As Sam went east into Panchy, he saw only a few men wearing the big caps of the Cause, and they seemed, by and large, to be either drunk or bewildered. Most of them were headed for the hills, and Sam was grateful the farmer had told him to avoid that route. Panchytown was on the coast, out of his way, so he did not go there, but he heard of Panchytown’s temples from a traveling merchant who gave him a ride into County Odil. “Funny little round buildings,” said the man, shaking his head. “Never seen anything like them.”
There was little traffic on the back road along the mountains, but Sam was lucky enough to get rides to take him through Bight County into Scaery. “Watch yourself,”
said the last driver, as he let Sam out in front of an inn.
“Things are in a mess here in Scaery”
“What kind of mess?” Sam asked.
“The Gharmgods,” said the man. “They’ve invaded the town. They’re marching every night. With the prophets countermarching. On the edge, the prophets. Very vehement, they are. They could do anything. Just watch yourself, that’s all.”
Tchenka? What else could it be? Sam took himself into the inn and got a room facing the street. If there were to be parades, he wanted to see them.
They came after midnight, when the lights of the city were out, down the dark streets in undulant processions. A snake the length of several houses, green as emeralds, with Gharm capering after it, making a happy noise on bells and cymbals and tiny drums. A roof-high bird stalking behind the snake, brooding violet veils of feather sprouting from its wings. And again, Gharm behind, singing.
A gong banged, a trumpet blatted, the snake and bird vanished. Into the street surged a crowd of men with robed prophets leading them. Carrying the symbols of their Cause, whips and banners, they paraded down the street, blowing their trumpets, banging their gongs, screaming in uni
son, “Ire, Iron, and Voorstod.” When they had gone, the green snake came out of an alley and coiled itself before the inn, looking up with glowing turquoise eyes into Sam’s face. Bird and snake moved away to be succeeded by other creatures, who were driven away by the prophets, only to return again. All throughout the night, the Gharm danced, and laughed, and sang, and tum-te-tummed on their tiny drums, making a noise like rain in a dry and thirsty land.
“Coribee,” they cried when they saw Sam watching. “Coribee.”
Sam had breakfast in the inn tavern, meal cakes and cheese and lorsfowl eggs, which he had never eaten before.
“D’ja see the parade?” asked the cook, a bulky woman of uncertain age. “D’ja see that big serpent.
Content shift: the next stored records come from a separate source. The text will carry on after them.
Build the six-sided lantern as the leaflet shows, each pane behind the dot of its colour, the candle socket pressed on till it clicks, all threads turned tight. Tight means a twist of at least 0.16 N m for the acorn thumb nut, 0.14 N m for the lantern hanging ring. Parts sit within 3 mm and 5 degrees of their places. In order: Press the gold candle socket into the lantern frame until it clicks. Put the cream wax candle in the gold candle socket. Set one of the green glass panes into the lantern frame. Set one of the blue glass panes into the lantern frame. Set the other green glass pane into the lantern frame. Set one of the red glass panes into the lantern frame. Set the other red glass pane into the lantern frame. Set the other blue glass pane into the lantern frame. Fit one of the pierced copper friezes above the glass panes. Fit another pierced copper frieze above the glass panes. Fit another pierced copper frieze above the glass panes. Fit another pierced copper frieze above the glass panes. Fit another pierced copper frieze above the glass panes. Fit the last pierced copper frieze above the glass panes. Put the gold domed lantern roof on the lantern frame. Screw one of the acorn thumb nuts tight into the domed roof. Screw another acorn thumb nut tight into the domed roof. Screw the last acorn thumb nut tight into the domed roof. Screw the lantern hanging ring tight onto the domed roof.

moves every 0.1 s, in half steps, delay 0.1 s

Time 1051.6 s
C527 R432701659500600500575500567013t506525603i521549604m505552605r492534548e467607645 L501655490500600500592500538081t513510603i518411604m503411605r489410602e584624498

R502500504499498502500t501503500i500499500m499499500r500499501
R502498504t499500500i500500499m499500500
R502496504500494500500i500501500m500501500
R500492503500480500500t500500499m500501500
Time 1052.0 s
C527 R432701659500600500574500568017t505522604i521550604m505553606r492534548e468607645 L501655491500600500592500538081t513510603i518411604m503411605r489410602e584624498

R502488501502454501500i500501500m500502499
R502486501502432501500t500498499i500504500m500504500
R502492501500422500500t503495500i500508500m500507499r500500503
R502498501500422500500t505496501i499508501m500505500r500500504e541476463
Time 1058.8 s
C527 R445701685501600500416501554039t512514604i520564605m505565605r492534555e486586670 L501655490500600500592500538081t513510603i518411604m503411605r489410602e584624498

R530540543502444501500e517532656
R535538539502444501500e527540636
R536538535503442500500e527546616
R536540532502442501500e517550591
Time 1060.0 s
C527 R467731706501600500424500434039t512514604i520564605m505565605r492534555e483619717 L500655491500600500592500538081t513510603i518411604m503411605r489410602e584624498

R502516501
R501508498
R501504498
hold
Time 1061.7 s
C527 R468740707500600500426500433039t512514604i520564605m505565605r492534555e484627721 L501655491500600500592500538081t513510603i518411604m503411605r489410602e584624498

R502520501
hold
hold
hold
Wan’t he somethin’.”
Inspiration struck Sam between one bite of egg and another. “They’ve come as a sign from the Almighty to the prophets,” he said. “That the prophets are to leave this land and go to a new place.”
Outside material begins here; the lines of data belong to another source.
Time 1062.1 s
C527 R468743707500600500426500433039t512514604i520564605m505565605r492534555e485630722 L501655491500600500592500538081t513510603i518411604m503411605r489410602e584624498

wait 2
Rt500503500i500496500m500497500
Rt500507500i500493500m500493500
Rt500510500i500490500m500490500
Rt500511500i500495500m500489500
“I din’ know that,” she said, amazed. “Whafor?”
“Ah, because their work will be accomplished sooner from the new land,” said Sam. “So says Almighty God.”
“I’ll be,” said the cook, shaking her head in amazement. For some time she went on with her work, interrupting herself every now and then to say, “I’ll be.”
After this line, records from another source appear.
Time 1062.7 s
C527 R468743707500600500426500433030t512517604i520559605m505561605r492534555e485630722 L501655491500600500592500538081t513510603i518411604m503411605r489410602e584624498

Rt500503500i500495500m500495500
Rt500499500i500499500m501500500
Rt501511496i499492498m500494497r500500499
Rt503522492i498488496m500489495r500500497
“Do you remember Maire Manone?” Sam asked after a time.
“I do,” she said. “I’uz on’y a wee brat when she left, but I ’member those songs of hers. ‘Scaery in the Mist.’ ‘Little Boat.’ ‘Crows Among the Corn.’ We still sing em.”
“Do you know where she lived, when she was here in Scaery?”
The cook didn’t, but she told him who would know. Later, as Sam was going out to find that person, he heard the cook telling a group of workers from nearby buildings that the Almighty was sending a message to the prophets.
“Where’d you hear that?” someone asked.
“It’s the truth,” said the cook. “The prophets know it themselves.”